Treatment Adjuncts and Perio Surgery Flashcards
What are the aims of step 3?
Treat those areas of the dentition not responding adequately to step 2 with the purpose of gaining further access to subgingival instrumentation, or aiming at regenerating or resecting this lesions that add complexity in the management of periodontitis.
What are the options for step 3?
Treatment adjuncts- local, systemic (in combination with subgingival PMPR).
Access surgery
Regenerative surgery
Furcation treatment options
What treatment adjuncts might be used locally?
Disinfectants- chlorhexidine (periochip)
Locally delivered antibiotics- dentomycin
May be indicated in unresponsive sites where surgery is contra-indicated or not desired
- adjuncts to PMPR.
What is Periochip?
Biodegradable gelatin matrix
2.5mg chlorhexidine gluconate
Insert into the pocket following PMPR- chlorhexidine is slowly released over 7 day period.
How effective is periochip?
Short improvements in PPD compared to subgingival PMPR alone
No significant differences in CAL
Insufficient data on bleeding and pocket closure.

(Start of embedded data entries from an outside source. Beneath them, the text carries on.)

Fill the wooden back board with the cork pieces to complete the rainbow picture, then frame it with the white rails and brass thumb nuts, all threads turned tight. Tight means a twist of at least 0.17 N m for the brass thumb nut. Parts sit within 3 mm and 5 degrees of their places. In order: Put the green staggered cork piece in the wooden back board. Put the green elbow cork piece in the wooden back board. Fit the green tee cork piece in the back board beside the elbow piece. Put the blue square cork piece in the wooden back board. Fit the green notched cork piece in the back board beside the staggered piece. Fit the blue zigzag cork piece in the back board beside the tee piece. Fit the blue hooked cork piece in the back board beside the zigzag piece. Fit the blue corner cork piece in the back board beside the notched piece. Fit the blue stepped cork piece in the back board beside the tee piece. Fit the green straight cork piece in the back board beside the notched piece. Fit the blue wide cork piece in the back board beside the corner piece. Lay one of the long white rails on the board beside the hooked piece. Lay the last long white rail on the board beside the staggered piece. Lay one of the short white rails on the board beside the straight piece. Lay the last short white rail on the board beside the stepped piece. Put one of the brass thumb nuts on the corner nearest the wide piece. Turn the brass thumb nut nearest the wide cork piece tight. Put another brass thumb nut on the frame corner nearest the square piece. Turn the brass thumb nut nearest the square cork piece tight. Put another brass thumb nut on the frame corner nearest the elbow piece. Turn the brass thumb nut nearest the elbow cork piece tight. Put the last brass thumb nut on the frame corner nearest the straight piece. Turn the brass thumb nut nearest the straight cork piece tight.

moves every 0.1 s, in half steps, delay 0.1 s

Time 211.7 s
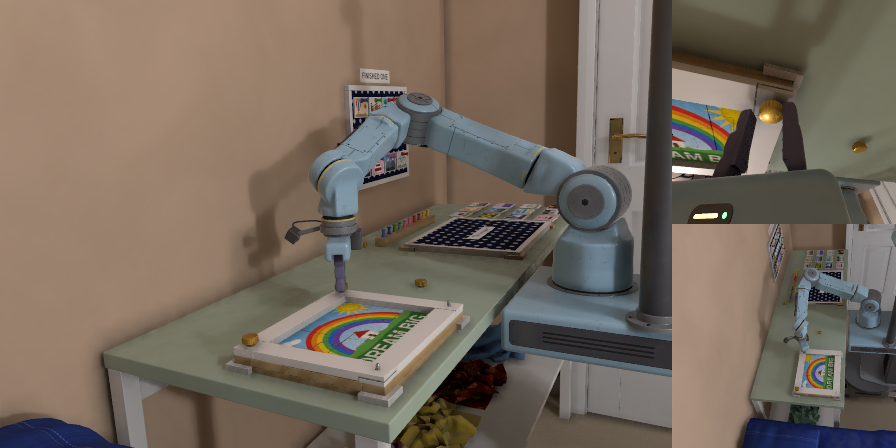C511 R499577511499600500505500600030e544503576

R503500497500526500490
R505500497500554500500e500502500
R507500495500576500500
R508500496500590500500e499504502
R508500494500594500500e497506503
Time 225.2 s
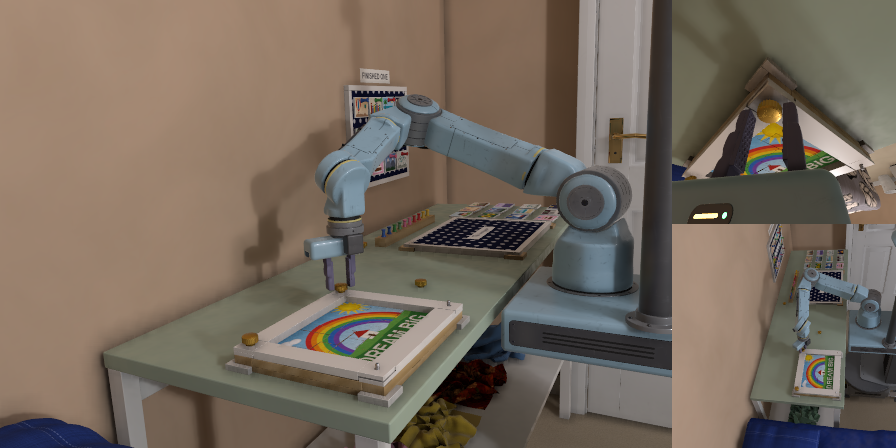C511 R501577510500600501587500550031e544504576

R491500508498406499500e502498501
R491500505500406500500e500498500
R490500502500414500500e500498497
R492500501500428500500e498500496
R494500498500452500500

What is Dentomycin periodontal gel?
2% minocycline gel
- acts to reduce the bacterial load of the pocket.
- Delivered via a syringe following subgingival PMPR, into the pocket.
requires 3-4 applications every 14 days.
Treatment should not usually be repeated within 6 months.
Is Dentomycin effective?
Can lead to short term improvement in PD and CAL compared to subgingival PMPR alone.
With regards to local antimicrobials, what does SDCEP recommend?
Not recommended for routine care and management of patients with a diagnosis of periodontitis.
With regards to systemic antimicrobials, what does SDCEP recommend?
Do not use adjunctive systemic antibiotic therapy for the routine care and management of patients with a diagnosis of periodontitis.
Consider referral to a specialist for those patients who would benefit from adjunctive systemic antibiotic therapy- those patients whose level of disease suggests a high susceptibility.
What is the mechanism of action of systemic antimicrobials?
Proposed to act by suppress the bacterial species responsible for biofilm growth, leading to a less pathogenic oral environment.
Why aren’t systemic antimicrobials recommended in all perio patients?
Antibiotic resistance
GI disturbance
Changes to the gut microbiome
Under what circumstances would systemic antimicrobials be considered?
Periodontitis grade C in younger adults where high rate of progression is documented.
Young patients with systemic risk factors that is causing a high rate of progression.
What systemic antimicrobials would be used?
400mg metronidazole TDS 7 days
What is host modulation therapy?
Uses local or systemic drugs as adjuncts to conventional periodontal treatment, with the aim of modifying the destructive aspects of the host inflammatory response to the microbial biofilm.
What drugs are used for host modulation therapy?
Periostat- sub antimicrobial dose doxycycline
Requires systemic medication over long period of time, which may impact on compliance.
With regards to host modulation, what is the SDCEP recommendation?
Not recommended for the routine care and management of patients with a diagnosis of periodontitis.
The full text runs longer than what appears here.